March 12, 2004

Conseratives have created a plan for resurrecting liberalism in America

I was once told by my roommate, whose-upper-middle class upbringing probably explains his views, that the United States is actually more conservative than expected, and that, in general, college students are now becoming more conservative. There was a time that I did think liberalism in the United States was dying. It was early 2001; George W. Bush was elected president, Republicans had the majority in Congress, and the protests of very worried activists against G8 and World Bank summits had gone relatively unnoticed. The American middle class, still feeding off of the dot-com economic boom, could have cared less about the poor. The very core of liberalism, social justice, toleration, and equality, was falling from a passive and complacent American public.

What happened to resurrect liberalism in America? Surprisingly, the answer is conservatives. The Bush administration's current policies have reawakened the liberal in John Q. Public; the right-wing comments Republicans have made about taxes, unemployment, gay marriage, and Iraq have increased the ire of the activists, both old and new, as they realize, "There is something fundamentally wrong with what they said." Nothing energizes liberals more than seeing the mistakes conservatives make, and boy, has this administration made a lot of them.

The Bush administration was particularly successful in polarizing liberals and conservatives in America. According to the latest Gallup Poll, Bush, who once preached "compassionate conservatism" and being a uniter, not a divider, has an approval rating of 91 percent among registered Republicans. Among Democrats he has an approval rating of 17 percent, the largest gap since Gallup began measuring approval rating by party in 1948.

From Iraq to Social Security to gay marriage, Bush has fudged and slipped up his way to energizing liberals. Wasn't it his unilateralist stance on a preemptive war that made thousands of people protest the injustice of his foreign policy? Haven't those tax cuts that he supported, now amounting to $1.7 trillion over 10 years, helped push the federal budget deficit to record levels with a weak economy and higher spending for defense and domestic security? Isn't this the same president who preached tolerance towards Muslims even while the government imprisons Taliban soldiers without POW rights at Guantanamo? And this same president whose call for a marriage-definition amendment has only spurred more gay couples to have the courage to express their love in California, New York, Massachusetts, and New Mexico?

Now some would argue the United States is still very much to the right. Most conservatives I meet would cite the Congressional election of 2002 as evidence that the American electorate is now more Republican, and also cite the growth of college Republicans on campuses.

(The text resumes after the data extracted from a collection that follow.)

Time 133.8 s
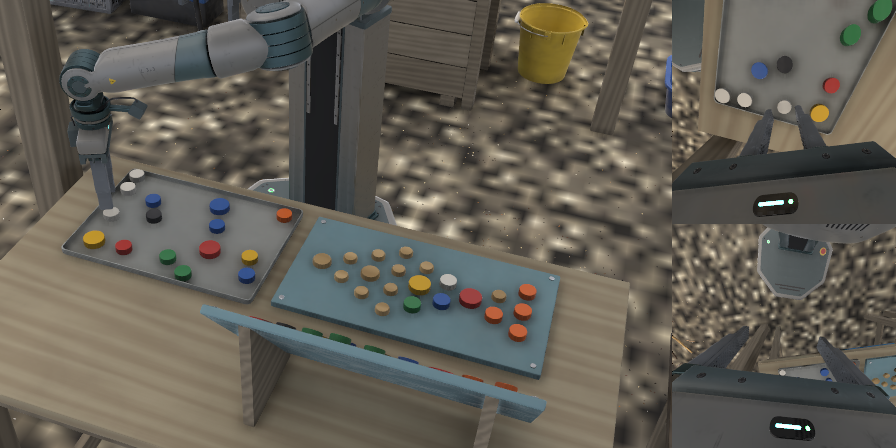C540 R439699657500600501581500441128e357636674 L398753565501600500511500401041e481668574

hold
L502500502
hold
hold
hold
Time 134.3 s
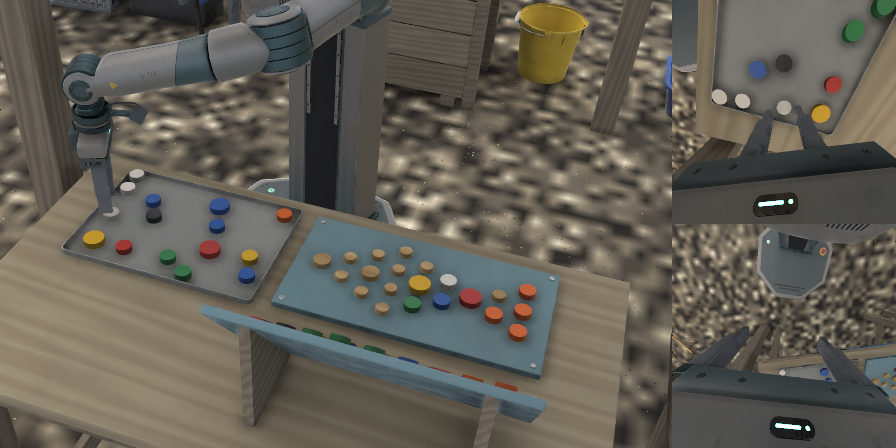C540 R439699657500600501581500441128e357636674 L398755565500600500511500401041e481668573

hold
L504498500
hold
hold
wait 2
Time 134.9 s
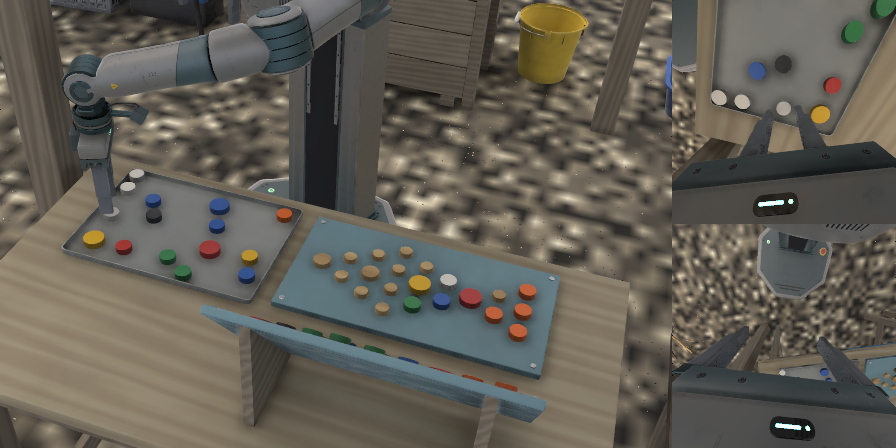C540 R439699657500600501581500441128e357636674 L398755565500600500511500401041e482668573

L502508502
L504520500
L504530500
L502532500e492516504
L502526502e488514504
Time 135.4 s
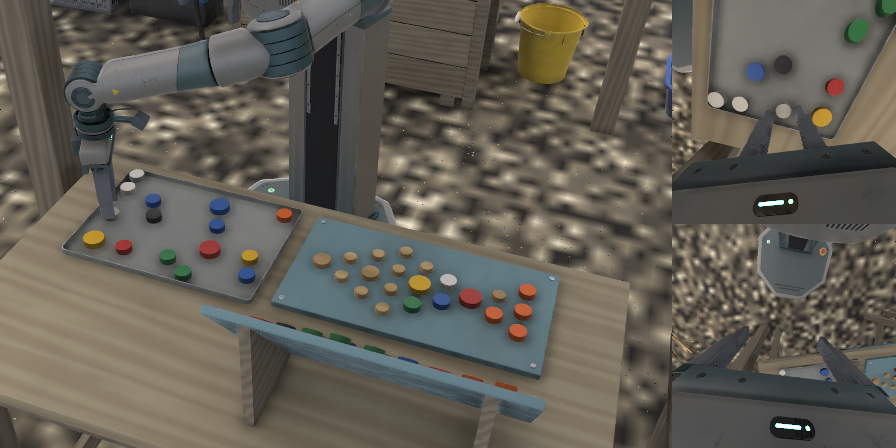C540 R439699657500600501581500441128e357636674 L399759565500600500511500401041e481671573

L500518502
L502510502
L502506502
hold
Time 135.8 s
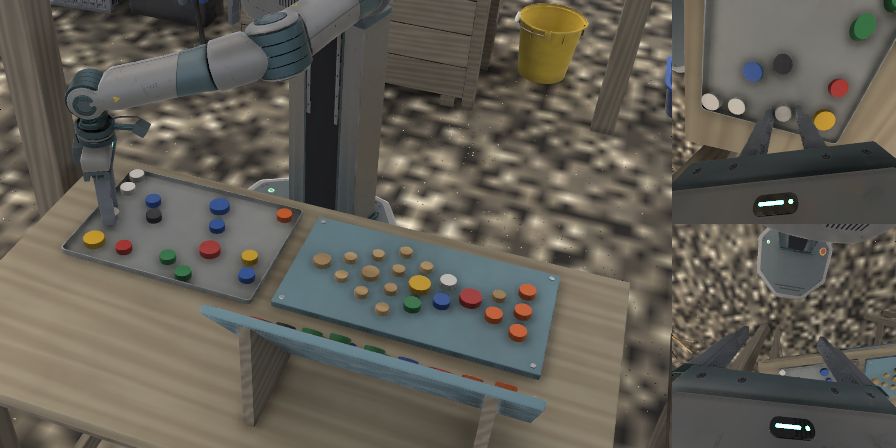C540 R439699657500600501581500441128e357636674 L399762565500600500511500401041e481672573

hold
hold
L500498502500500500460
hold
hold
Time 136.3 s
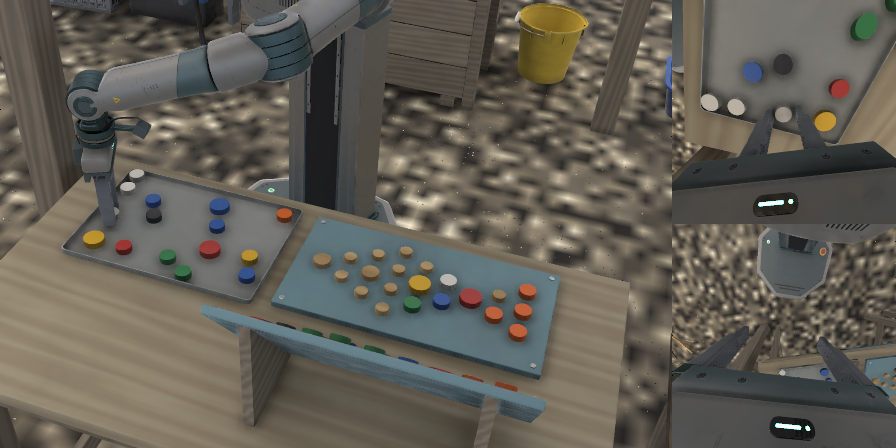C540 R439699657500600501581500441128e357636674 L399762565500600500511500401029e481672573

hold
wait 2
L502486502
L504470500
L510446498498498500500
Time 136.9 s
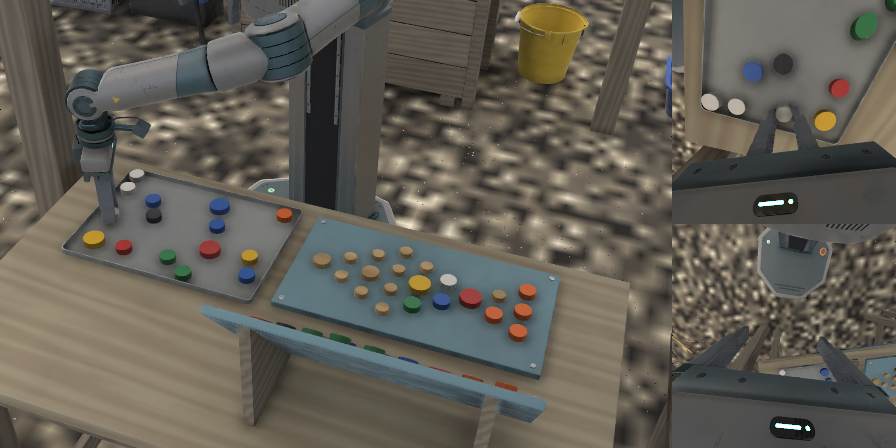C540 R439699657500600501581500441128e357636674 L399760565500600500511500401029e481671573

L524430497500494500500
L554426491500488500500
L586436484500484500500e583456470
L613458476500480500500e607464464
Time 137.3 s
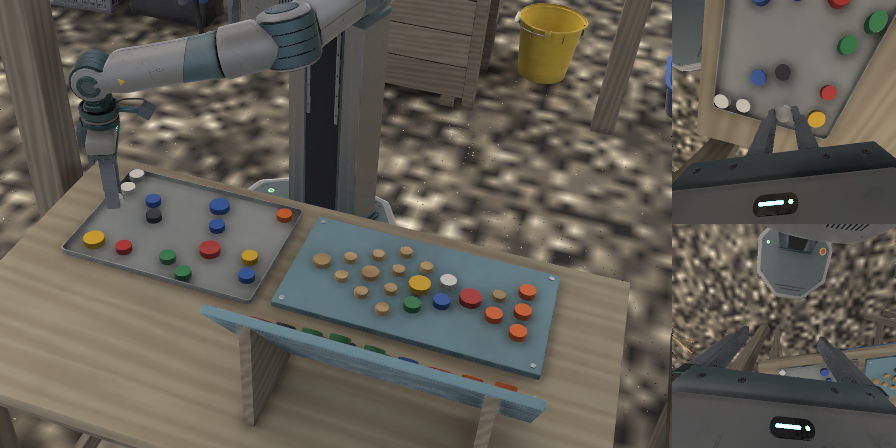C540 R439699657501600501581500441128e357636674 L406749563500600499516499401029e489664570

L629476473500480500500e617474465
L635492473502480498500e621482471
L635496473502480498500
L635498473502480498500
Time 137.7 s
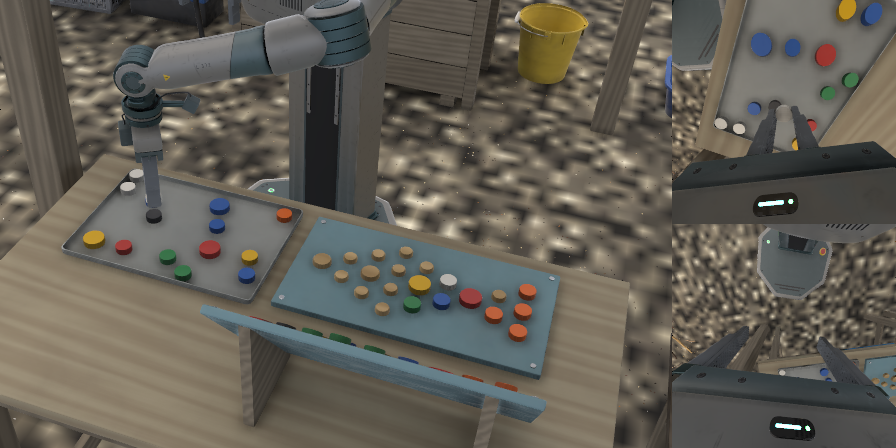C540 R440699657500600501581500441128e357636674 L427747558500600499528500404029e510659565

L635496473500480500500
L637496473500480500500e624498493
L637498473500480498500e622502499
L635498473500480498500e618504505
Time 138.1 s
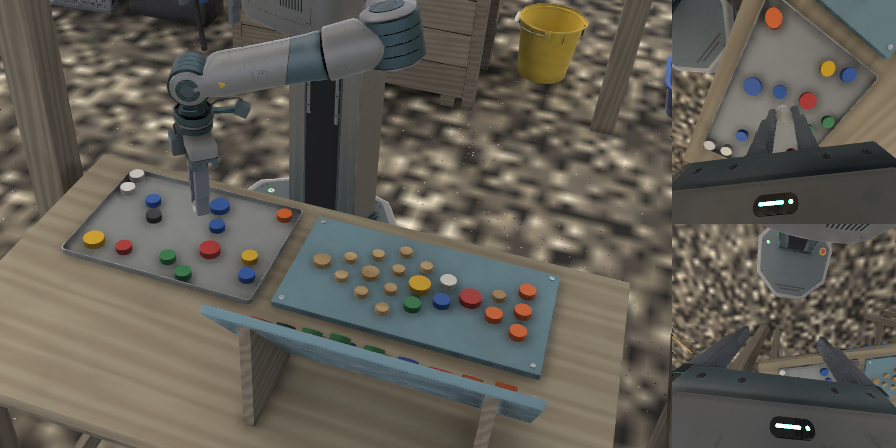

First, in response, America has changed immensely since the elections in 2002, and what with Iraq, the probe on Halliburton's Iraqi contract, the Social Security overhaul, and gay marriage, I think the only group they haven't offended yet is the religious right, which actually does get easily offended.

Second, college Republicans, while they may be more vocal, are not necessarily the voice of the colleges. In fact, often when college Republicans do voice their objections to the "liberal bias" on campus, the objections are put up to scrutiny. Recently, University of Colorado-Boulder College Republicans set up a grievances website to list all cases of liberal bias. While college Republicans have the right to oppose any sort of thinking with which they disagree, doing so requires they should stimulate debate with an intelligent counter-argument, one that adequately describes both the merits and flaws of any given position. Would doing so make the college Republicans realize they might be wrong? That's a chance apparently most conservatives aren't willing to take.

With campaign ads disparaging Bush from organizations like moveon.org, and, strangely enough, Log Cabin Republicans, conservatives have much to fear about the vulnerability of their leaders and the revitalized liberalism in this nation. People are so outraged by these out-of-touch conservative actions and words that now they are beginning to react. While conservatives may ridicule the resurgent social activism and election drives the Democratic primary has initiated as Bolshevism and Communism (conservatives have an habit of misnaming all forms of liberalism as Communism), they are in fact afraid—afraid of the interests the Democratic primary has stirred up and afraid of expanding the vote to a public who might be willing to vote liberal.

Even if liberals get complacent and sedentary again, I would like to remind them that they at least have my voice standing up for social justice, tolerance, and equality, and I believe there are many more similar voices. Ann Coulters and Rush Limbaughs of the world beware: your rhetoric has woken up a sleeping liberal giant.